In 2018, Starbucks found itself mired in controversy when a manager at one of its Philadelphia stores denied two black people the use of the public restroom because they hadn’t bought anything.
The manager called the cops, the cops arrested the black guys, and activists had a ready-made, prime-time, wall-to-wall media event that resulted in Starbucks opening its bathrooms to anyone and everyone.
The results were predictable. Gangs took over several Starbucks stores in big cities, homeless crazies wandered in and out of the stores, and customers took their lives in their hands even time they walked through the door.
It was bad for business.
Now Starbucks CEO Howard Schultz is having second thoughts about that terribly woke, terribly dangerous policy and told the New York Times that the company is considering “hardening” its stores, which includes closing the bathrooms to all but paying customers.
Schultz blames a “mental health crisis” for the move.
But on Thursday Mr. Schultz said that a growing mental health problem was making it difficult for his company’s employees to manage its stores under the current policies. Mr. Schultz said that the decision was an “issue of just safety” and that he thought Starbucks might have to put policies in place that limit the number of non-customers who come into its stores.
“We have to harden our stores and provide safety for our people,” Mr. Schultz said. “I don’t know if we can keep our bathrooms open.”
“There is an issue of just safety in our stores, in terms of people coming in, who use our stores as a public bathroom, and we have to provide a … safe environment for our people and our customers,” Schultz told the Times’ Andrew Ross Sorkin.
Schultz believes that mental health is the government’s problem.
On Thursday, however, Schultz appeared to express uncertainty that Starbucks would be able to provide safe spaces for the public, especially during what he feels is a worsening mental-health crisis in the country.

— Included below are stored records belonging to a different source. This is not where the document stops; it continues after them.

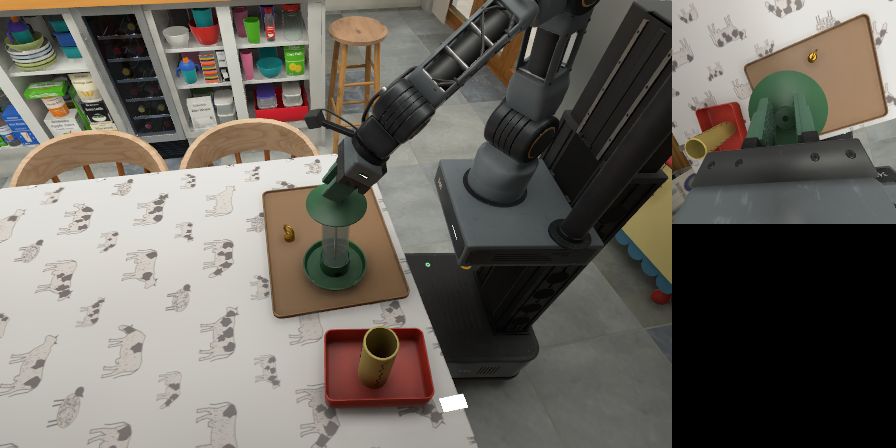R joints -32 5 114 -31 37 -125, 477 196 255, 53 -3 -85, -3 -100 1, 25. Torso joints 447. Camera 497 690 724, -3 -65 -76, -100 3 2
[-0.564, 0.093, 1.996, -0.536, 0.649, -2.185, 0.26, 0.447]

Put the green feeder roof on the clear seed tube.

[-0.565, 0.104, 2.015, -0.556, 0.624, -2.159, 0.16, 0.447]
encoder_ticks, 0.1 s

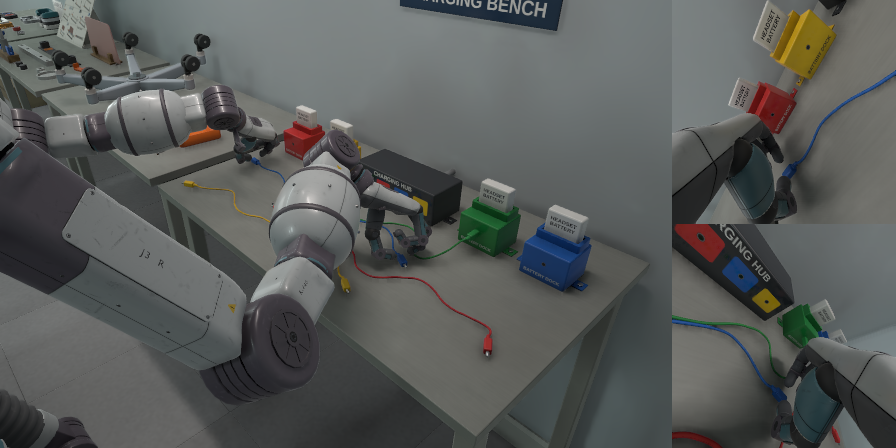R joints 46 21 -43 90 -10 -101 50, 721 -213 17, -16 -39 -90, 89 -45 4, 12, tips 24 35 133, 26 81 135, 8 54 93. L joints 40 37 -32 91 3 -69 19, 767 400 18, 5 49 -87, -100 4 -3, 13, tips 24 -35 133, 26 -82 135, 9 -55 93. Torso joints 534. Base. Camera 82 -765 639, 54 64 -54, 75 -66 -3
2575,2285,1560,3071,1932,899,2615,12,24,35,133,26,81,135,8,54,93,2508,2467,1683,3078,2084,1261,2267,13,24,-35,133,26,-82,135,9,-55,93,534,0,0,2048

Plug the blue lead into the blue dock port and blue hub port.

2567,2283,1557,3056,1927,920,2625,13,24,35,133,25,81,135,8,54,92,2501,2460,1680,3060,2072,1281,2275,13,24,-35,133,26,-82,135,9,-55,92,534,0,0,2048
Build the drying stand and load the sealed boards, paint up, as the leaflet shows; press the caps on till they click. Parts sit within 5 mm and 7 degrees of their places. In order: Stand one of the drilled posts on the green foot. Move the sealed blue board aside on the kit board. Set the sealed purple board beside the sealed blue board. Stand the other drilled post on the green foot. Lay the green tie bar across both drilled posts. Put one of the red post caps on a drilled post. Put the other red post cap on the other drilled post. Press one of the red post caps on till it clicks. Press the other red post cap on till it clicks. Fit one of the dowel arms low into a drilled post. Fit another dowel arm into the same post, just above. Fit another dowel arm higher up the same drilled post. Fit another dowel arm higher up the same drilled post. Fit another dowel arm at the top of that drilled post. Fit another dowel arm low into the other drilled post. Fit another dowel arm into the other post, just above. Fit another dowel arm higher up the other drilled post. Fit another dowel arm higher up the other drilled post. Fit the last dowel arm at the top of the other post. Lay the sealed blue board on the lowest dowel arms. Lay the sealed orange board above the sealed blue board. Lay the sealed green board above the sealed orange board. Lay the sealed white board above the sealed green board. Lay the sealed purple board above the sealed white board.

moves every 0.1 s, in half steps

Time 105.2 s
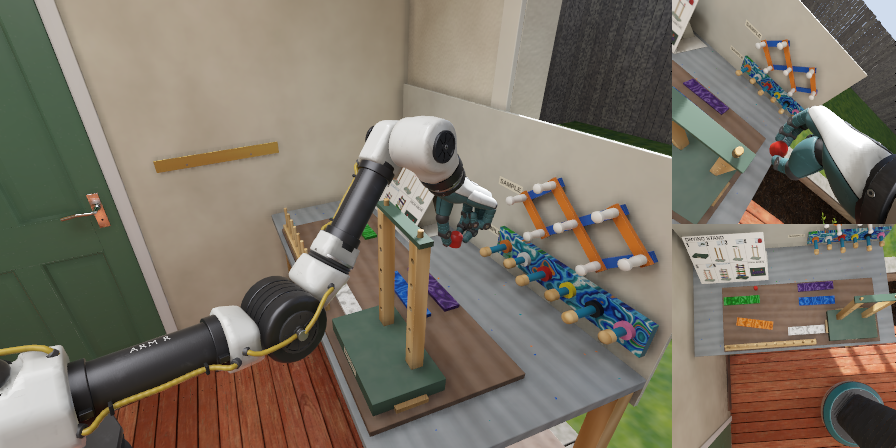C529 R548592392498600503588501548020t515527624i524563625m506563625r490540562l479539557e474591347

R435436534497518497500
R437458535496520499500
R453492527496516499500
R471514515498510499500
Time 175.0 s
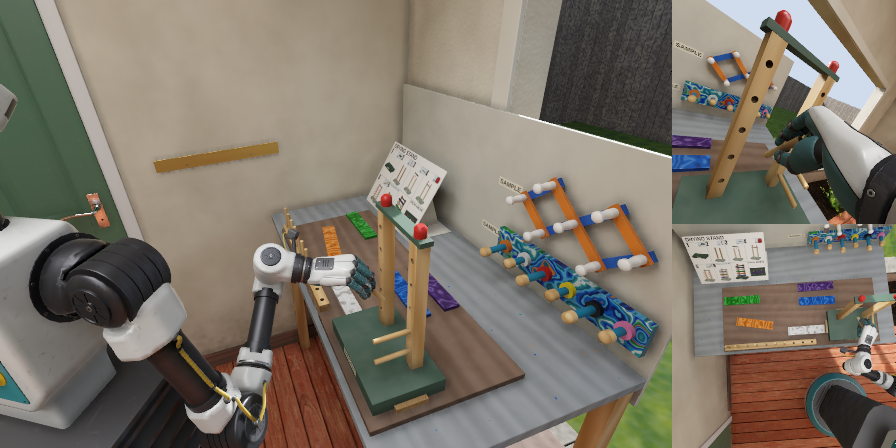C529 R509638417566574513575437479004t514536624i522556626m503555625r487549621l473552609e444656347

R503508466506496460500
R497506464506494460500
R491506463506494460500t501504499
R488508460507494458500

“Again, Starbucks is trying to solve a problem and face a problem that is the government’s responsibility,” Schultz said. “And when I think about the issues that we, our business is facing and the challenge that our people are facing, almost every, every question you ask is a question about what the government’s responsibility is, and what I realize more and more, the government is no longer gonna solve any of these problems.”
“No longer” going to solve any of these problems? From what planet did Mr. Schultz come? It’s never been the “government’s problem” to solve the mental health “crisis” — an uncertain crisis at best.
The “mental health crisis” was created by the government. And Schultz is asking the government to deal with it?
With the best of intentions, mental health advocates want seriously ill people to roam our streets — homeless, unemployable, and tragedies waiting to happen. “He’s only dangerous when he doesn’t take his medication” is what these advocates tell families whose loved one has been injured or killed by a “perfectly harmless” homeless person.
It’s true that the asylums and hospitals for the mentally ill in the past were hell-holes that no human being deserved to be locked away in. But drug regimens have improved exponentially. Once the right drug and the right dosage are found, even severely ill people can function in society without being a threat.
The problem is getting homeless and severely mentally ill people to take the drugs that would render them harmless. For that, they need a caretaker — usually a family member — to care for the afflicted person.
They don’t need “the government” beyond needing someone to coordinate the caregiving — something local and state governments are well-suited to do. Schultz is frustrated, but he should stick to making customers feel safe when they go into a Starbucks to pick up their morning coffee.